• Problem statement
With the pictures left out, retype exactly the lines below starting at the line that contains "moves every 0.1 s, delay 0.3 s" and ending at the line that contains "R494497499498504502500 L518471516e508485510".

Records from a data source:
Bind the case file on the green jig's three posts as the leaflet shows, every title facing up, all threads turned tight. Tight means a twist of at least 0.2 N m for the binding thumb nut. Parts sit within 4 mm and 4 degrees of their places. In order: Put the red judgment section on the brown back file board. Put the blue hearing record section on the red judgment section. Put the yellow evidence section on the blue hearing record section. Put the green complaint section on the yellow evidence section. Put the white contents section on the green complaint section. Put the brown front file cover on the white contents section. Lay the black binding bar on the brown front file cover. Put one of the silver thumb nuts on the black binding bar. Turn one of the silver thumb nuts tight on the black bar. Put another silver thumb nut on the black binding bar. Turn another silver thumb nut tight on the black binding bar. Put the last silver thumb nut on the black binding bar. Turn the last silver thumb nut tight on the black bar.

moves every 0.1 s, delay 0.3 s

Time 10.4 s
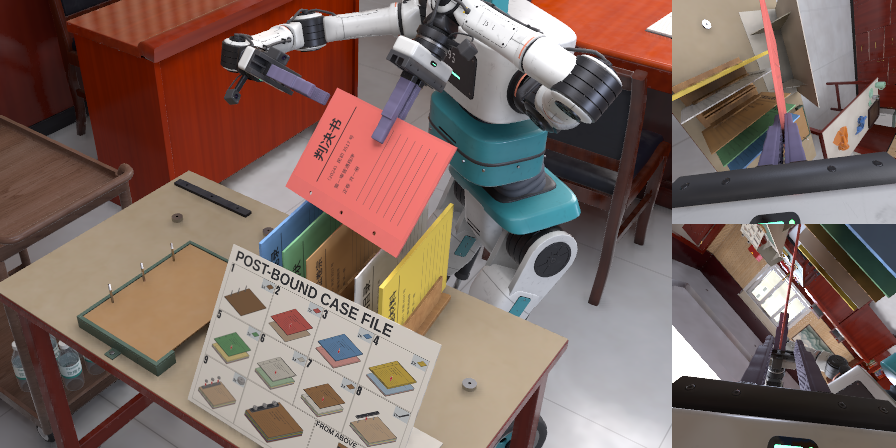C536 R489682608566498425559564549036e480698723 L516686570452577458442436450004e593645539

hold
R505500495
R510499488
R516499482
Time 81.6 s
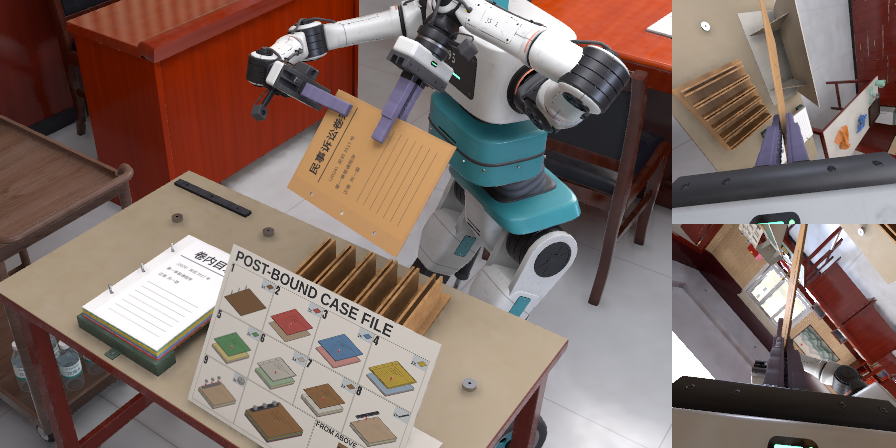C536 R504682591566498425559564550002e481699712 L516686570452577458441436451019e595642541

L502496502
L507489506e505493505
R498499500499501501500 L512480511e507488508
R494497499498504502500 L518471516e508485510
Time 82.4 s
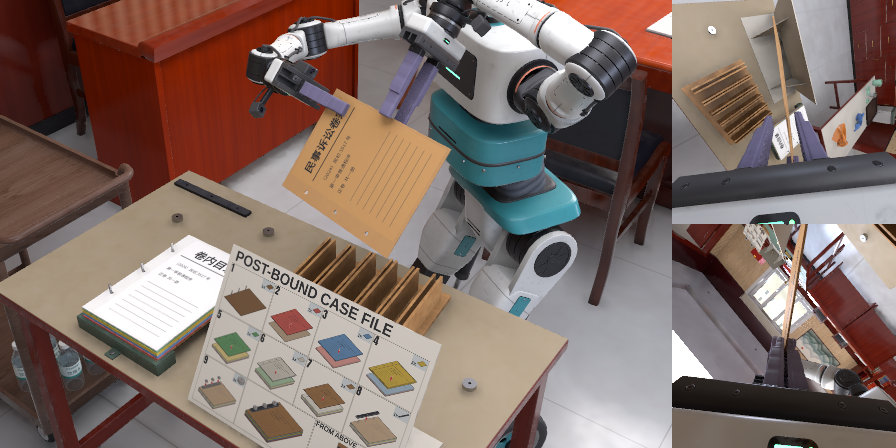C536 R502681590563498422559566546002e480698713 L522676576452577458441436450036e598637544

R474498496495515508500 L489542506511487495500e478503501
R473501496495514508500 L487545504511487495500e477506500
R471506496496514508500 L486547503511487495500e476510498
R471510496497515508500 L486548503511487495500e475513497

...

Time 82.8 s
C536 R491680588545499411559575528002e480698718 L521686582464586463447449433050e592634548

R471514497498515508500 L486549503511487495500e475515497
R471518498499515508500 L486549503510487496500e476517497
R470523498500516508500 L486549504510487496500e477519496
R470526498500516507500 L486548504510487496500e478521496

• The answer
moves every 0.1 s, delay 0.3 s

Time 10.4 s
C536 R489682608566498425559564549036e480698723 L516686570452577458442436450004e593645539

hold
R505500495
R510499488
R516499482
Time 81.6 s
C536 R504682591566498425559564550002e481699712 L516686570452577458441436451019e595642541

L502496502
L507489506e505493505
R498499500499501501500 L512480511e507488508
R494497499498504502500 L518471516e508485510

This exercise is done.